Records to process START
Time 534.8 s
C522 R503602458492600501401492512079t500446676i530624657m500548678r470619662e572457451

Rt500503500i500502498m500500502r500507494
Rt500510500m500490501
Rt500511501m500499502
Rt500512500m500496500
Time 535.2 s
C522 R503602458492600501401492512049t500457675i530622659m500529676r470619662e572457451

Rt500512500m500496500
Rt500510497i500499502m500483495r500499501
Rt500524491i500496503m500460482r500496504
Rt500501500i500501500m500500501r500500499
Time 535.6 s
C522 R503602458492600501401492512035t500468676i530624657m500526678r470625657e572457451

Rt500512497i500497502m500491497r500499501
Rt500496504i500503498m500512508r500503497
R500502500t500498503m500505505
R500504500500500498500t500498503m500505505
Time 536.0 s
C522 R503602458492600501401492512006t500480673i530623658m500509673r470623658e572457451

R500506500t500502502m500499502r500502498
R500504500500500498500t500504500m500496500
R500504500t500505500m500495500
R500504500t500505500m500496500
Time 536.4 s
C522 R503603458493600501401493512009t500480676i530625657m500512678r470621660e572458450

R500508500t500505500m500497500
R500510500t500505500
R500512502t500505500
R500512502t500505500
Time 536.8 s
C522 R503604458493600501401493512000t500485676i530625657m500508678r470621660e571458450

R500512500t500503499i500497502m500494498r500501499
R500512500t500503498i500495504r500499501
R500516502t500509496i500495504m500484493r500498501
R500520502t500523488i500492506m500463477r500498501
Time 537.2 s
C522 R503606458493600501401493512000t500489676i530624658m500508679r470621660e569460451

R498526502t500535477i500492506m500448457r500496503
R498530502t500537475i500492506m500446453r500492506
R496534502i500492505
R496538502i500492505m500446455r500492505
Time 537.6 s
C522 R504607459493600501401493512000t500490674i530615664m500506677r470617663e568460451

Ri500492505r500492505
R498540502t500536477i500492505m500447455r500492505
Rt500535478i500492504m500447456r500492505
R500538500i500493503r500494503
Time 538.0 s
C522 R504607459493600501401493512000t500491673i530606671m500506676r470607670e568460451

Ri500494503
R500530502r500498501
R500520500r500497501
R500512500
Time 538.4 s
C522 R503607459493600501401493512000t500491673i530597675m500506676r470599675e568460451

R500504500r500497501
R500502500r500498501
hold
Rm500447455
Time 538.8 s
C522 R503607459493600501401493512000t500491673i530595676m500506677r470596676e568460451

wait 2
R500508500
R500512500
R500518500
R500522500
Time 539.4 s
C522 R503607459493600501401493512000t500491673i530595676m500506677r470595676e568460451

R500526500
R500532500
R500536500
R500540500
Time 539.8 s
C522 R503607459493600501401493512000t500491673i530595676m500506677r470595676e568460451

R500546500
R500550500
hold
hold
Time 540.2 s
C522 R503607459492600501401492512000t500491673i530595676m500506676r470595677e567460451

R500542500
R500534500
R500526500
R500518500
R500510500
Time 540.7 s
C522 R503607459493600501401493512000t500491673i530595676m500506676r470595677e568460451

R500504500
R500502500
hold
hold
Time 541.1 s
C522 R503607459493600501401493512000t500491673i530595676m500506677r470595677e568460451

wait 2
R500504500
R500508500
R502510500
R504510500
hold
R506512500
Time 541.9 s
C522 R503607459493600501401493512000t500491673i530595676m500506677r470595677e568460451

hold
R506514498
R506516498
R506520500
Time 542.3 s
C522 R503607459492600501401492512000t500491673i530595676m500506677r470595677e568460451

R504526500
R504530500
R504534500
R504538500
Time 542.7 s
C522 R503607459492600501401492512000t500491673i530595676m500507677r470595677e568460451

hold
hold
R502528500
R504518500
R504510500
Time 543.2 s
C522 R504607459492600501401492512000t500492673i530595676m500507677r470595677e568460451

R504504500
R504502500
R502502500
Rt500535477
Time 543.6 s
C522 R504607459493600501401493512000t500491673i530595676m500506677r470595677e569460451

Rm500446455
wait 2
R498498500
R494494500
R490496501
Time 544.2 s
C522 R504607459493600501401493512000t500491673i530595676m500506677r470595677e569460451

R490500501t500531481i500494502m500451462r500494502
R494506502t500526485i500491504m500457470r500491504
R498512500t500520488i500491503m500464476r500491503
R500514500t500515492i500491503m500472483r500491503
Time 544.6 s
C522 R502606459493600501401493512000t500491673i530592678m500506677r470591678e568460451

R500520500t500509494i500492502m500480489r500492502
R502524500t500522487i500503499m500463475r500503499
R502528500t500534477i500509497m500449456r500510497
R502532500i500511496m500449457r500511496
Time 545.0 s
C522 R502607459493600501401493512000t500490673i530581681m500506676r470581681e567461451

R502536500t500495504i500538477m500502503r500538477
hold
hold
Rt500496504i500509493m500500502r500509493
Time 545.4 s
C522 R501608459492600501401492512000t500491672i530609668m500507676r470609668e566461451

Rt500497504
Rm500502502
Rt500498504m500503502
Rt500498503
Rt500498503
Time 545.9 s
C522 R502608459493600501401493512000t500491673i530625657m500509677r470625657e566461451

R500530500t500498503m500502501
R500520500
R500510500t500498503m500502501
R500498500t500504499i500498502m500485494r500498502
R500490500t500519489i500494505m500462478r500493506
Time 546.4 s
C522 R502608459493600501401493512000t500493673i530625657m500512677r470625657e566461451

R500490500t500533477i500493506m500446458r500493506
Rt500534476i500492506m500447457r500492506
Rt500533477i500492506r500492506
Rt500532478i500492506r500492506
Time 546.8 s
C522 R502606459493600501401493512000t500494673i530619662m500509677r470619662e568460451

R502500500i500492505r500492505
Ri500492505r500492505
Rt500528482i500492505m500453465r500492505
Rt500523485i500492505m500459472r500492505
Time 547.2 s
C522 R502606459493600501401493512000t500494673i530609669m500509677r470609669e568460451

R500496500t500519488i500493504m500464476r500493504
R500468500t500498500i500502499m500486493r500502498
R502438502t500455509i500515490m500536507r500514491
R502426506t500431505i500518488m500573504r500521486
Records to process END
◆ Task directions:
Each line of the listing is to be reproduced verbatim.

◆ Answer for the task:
Time 534.8 s
C522 R503602458492600501401492512079t500446676i530624657m500548678r470619662e572457451

Rt500503500i500502498m500500502r500507494
Rt500510500m500490501
Rt500511501m500499502
Rt500512500m500496500
Time 535.2 s
C522 R503602458492600501401492512049t500457675i530622659m500529676r470619662e572457451

Rt500512500m500496500
Rt500510497i500499502m500483495r500499501
Rt500524491i500496503m500460482r500496504
Rt500501500i500501500m500500501r500500499
Time 535.6 s
C522 R503602458492600501401492512035t500468676i530624657m500526678r470625657e572457451

Rt500512497i500497502m500491497r500499501
Rt500496504i500503498m500512508r500503497
R500502500t500498503m500505505
R500504500500500498500t500498503m500505505
Time 536.0 s
C522 R503602458492600501401492512006t500480673i530623658m500509673r470623658e572457451

R500506500t500502502m500499502r500502498
R500504500500500498500t500504500m500496500
R500504500t500505500m500495500
R500504500t500505500m500496500
Time 536.4 s
C522 R503603458493600501401493512009t500480676i530625657m500512678r470621660e572458450

R500508500t500505500m500497500
R500510500t500505500
R500512502t500505500
R500512502t500505500
Time 536.8 s
C522 R503604458493600501401493512000t500485676i530625657m500508678r470621660e571458450

R500512500t500503499i500497502m500494498r500501499
R500512500t500503498i500495504r500499501
R500516502t500509496i500495504m500484493r500498501
R500520502t500523488i500492506m500463477r500498501
Time 537.2 s
C522 R503606458493600501401493512000t500489676i530624658m500508679r470621660e569460451

R498526502t500535477i500492506m500448457r500496503
R498530502t500537475i500492506m500446453r500492506
R496534502i500492505
R496538502i500492505m500446455r500492505
Time 537.6 s
C522 R504607459493600501401493512000t500490674i530615664m500506677r470617663e568460451

Ri500492505r500492505
R498540502t500536477i500492505m500447455r500492505
Rt500535478i500492504m500447456r500492505
R500538500i500493503r500494503
Time 538.0 s
C522 R504607459493600501401493512000t500491673i530606671m500506676r470607670e568460451

Ri500494503
R500530502r500498501
R500520500r500497501
R500512500
Time 538.4 s
C522 R503607459493600501401493512000t500491673i530597675m500506676r470599675e568460451

R500504500r500497501
R500502500r500498501
hold
Rm500447455
Time 538.8 s
C522 R503607459493600501401493512000t500491673i530595676m500506677r470596676e568460451

wait 2
R500508500
R500512500
R500518500
R500522500
Time 539.4 s
C522 R503607459493600501401493512000t500491673i530595676m500506677r470595676e568460451

R500526500
R500532500
R500536500
R500540500
Time 539.8 s
C522 R503607459493600501401493512000t500491673i530595676m500506677r470595676e568460451

R500546500
R500550500
hold
hold
Time 540.2 s
C522 R503607459492600501401492512000t500491673i530595676m500506676r470595677e567460451

R500542500
R500534500
R500526500
R500518500
R500510500
Time 540.7 s
C522 R503607459493600501401493512000t500491673i530595676m500506676r470595677e568460451

R500504500
R500502500
hold
hold
Time 541.1 s
C522 R503607459493600501401493512000t500491673i530595676m500506677r470595677e568460451

wait 2
R500504500
R500508500
R502510500
R504510500
hold
R506512500
Time 541.9 s
C522 R503607459493600501401493512000t500491673i530595676m500506677r470595677e568460451

hold
R506514498
R506516498
R506520500
Time 542.3 s
C522 R503607459492600501401492512000t500491673i530595676m500506677r470595677e568460451

R504526500
R504530500
R504534500
R504538500
Time 542.7 s
C522 R503607459492600501401492512000t500491673i530595676m500507677r470595677e568460451

hold
hold
R502528500
R504518500
R504510500
Time 543.2 s
C522 R504607459492600501401492512000t500492673i530595676m500507677r470595677e568460451

R504504500
R504502500
R502502500
Rt500535477
Time 543.6 s
C522 R504607459493600501401493512000t500491673i530595676m500506677r470595677e569460451

Rm500446455
wait 2
R498498500
R494494500
R490496501
Time 544.2 s
C522 R504607459493600501401493512000t500491673i530595676m500506677r470595677e569460451

R490500501t500531481i500494502m500451462r500494502
R494506502t500526485i500491504m500457470r500491504
R498512500t500520488i500491503m500464476r500491503
R500514500t500515492i500491503m500472483r500491503
Time 544.6 s
C522 R502606459493600501401493512000t500491673i530592678m500506677r470591678e568460451

R500520500t500509494i500492502m500480489r500492502
R502524500t500522487i500503499m500463475r500503499
R502528500t500534477i500509497m500449456r500510497
R502532500i500511496m500449457r500511496
Time 545.0 s
C522 R502607459493600501401493512000t500490673i530581681m500506676r470581681e567461451

R502536500t500495504i500538477m500502503r500538477
hold
hold
Rt500496504i500509493m500500502r500509493
Time 545.4 s
C522 R501608459492600501401492512000t500491672i530609668m500507676r470609668e566461451

Rt500497504
Rm500502502
Rt500498504m500503502
Rt500498503
Rt500498503
Time 545.9 s
C522 R502608459493600501401493512000t500491673i530625657m500509677r470625657e566461451

R500530500t500498503m500502501
R500520500
R500510500t500498503m500502501
R500498500t500504499i500498502m500485494r500498502
R500490500t500519489i500494505m500462478r500493506
Time 546.4 s
C522 R502608459493600501401493512000t500493673i530625657m500512677r470625657e566461451

R500490500t500533477i500493506m500446458r500493506
Rt500534476i500492506m500447457r500492506
Rt500533477i500492506r500492506
Rt500532478i500492506r500492506
Time 546.8 s
C522 R502606459493600501401493512000t500494673i530619662m500509677r470619662e568460451

R502500500i500492505r500492505
Ri500492505r500492505
Rt500528482i500492505m500453465r500492505
Rt500523485i500492505m500459472r500492505
Time 547.2 s
C522 R502606459493600501401493512000t500494673i530609669m500509677r470609669e568460451

R500496500t500519488i500493504m500464476r500493504
R500468500t500498500i500502499m500486493r500502498
R502438502t500455509i500515490m500536507r500514491
R502426506t500431505i500518488m500573504r500521486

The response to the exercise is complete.